Data quality is a thorny issue in most Big Data projects. It’s been reported that more than half of the time spent in Big Data projects goes towards data cleansing and preparation. In this post, I will cover data validation features that have been added recently to my OSS project chombo, which runs on Hadoop and Storm. Set of easily configurable common validation functions are provided out of the box. I will use product data as a test case to show how it works.
A close examination of the data validation functions typically used reveal that they can be broadly be classified under two groups
- A broad set of commonly used functions.
- A highly nuanced customs set of functions, very closely tied with specific business rules in the domain of the application
In chombo, the first group is handled with a set of built in validators available out of the box. The user simply configures a set of validators for each field in the data. Each validator is identified with a specific tag. The second group of validation functions is handled, by allowing the user to write custom java classes which derive from the base Validator class.
Common Out Of The Box Validators
Here is a list of validators available out of the box. More will be added in future as needed. They are listed under different categories. The following validators are generic in nature and do not depend on the field data type.
|notMissing||Ensures field is not missing|
|ensureInt||Ensures field value is integer|
|ensureLong||Ensures field value is long|
|ensureDouble||Ensures field value is double|
|ensureDate||Ensures field value is a date|
The following validators are available for string fields. The pattern validator can be used for phone number, email, date or any other data with pattern.
|minLength||Ensures field length is greater than or equal to specified length|
|maxLength||Ensures field length is less than or equal to specified length|
|exactLength||Ensures field length is equal to specified length|
|min||Ensures that field is lexicographic-ally greater than or equal specified string|
|max||Ensures that field is lexicographic-ally less than or equal to specified string|
|pattern||Ensures that field matches given pattern|
The following validators are for numeric fields. For zscoreBasedRange validation, there is another map reduce class that can be used to calculate mean and standard deviation of all numeric fields. The file path for the stats is provided through the parameter stat.file.path
For validation using more robust statistics based on median and median average divergence, the validator robustZscoreBasedRange can be used.

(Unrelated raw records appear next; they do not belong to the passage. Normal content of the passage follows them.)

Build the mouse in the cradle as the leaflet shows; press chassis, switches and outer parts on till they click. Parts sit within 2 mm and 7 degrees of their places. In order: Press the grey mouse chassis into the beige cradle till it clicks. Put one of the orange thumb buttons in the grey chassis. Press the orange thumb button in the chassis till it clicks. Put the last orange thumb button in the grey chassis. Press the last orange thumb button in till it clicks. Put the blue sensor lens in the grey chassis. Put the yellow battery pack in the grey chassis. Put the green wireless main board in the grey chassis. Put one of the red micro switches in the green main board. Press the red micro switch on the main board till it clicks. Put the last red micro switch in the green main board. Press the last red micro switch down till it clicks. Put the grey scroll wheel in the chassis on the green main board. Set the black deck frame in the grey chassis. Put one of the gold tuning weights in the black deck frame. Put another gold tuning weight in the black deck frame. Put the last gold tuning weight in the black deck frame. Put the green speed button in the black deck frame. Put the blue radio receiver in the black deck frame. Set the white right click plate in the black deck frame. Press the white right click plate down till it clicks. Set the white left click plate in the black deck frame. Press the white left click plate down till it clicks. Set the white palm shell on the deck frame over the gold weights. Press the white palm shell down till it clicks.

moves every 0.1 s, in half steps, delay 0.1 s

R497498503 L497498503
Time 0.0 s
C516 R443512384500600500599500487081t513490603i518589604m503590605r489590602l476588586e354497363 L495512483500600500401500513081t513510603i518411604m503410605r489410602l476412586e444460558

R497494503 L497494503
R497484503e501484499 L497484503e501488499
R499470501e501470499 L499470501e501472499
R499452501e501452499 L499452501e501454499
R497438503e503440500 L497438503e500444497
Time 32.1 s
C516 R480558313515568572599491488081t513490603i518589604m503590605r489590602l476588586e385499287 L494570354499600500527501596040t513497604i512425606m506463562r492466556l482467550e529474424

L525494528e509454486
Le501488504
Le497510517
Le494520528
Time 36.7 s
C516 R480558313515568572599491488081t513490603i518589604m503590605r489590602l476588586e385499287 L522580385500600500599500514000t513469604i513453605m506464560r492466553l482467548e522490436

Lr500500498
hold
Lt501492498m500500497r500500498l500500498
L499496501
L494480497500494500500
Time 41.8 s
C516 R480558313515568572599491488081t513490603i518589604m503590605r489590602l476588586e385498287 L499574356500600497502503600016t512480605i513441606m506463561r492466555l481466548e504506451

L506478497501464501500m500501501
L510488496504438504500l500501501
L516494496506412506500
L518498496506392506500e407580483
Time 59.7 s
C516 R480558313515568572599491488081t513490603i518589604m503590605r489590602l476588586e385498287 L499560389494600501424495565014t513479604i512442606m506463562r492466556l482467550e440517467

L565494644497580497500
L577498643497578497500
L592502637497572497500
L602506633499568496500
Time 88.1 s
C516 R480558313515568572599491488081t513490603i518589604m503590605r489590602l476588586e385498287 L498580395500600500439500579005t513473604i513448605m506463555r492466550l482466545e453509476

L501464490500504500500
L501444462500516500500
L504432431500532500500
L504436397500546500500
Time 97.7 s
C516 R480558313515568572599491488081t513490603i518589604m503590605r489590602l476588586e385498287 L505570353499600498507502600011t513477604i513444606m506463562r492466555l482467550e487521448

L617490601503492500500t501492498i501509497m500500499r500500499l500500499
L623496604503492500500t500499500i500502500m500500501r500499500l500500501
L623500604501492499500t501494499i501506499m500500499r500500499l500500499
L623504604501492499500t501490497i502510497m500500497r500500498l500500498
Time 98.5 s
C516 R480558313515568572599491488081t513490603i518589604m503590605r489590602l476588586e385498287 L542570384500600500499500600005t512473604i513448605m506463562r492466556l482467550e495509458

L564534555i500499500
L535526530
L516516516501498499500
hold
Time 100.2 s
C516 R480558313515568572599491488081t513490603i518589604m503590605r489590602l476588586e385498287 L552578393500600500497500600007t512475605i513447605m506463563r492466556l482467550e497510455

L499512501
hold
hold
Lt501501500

|min||Ensures field is greater than or equal to specified value|
|max||Ensures field is less than or equal to specified value|
|zscoreBasedRange||Validates range based on mean and std deviation|
|robustZscoreBasedRange||Validates range based on median and median average deviation|
The following variables are for categorical fields. The only validator currently available is for membership check.
|membership||Ensures field value is member of the the categorical value set|
The JSON schema file contains various metadata required for different validators. One such example is the minimum value for min validator. This is the metadata used for our product data test case. The validators for a field is defined through configuration. Here is one example: validator.1=membership,notMissing. The left hand side contains the word validator followed by the ordinal of the field. The right hand side contains the list of validaors to be applied to the field.
Customization can be done by creating Java validator classes extending a base class. It is also necessary to create a custom validator factory class implementing a factory interface. Instead of custom validator factory class, the list of validator tag and the corresponding custom validator class name could be provided through configuration.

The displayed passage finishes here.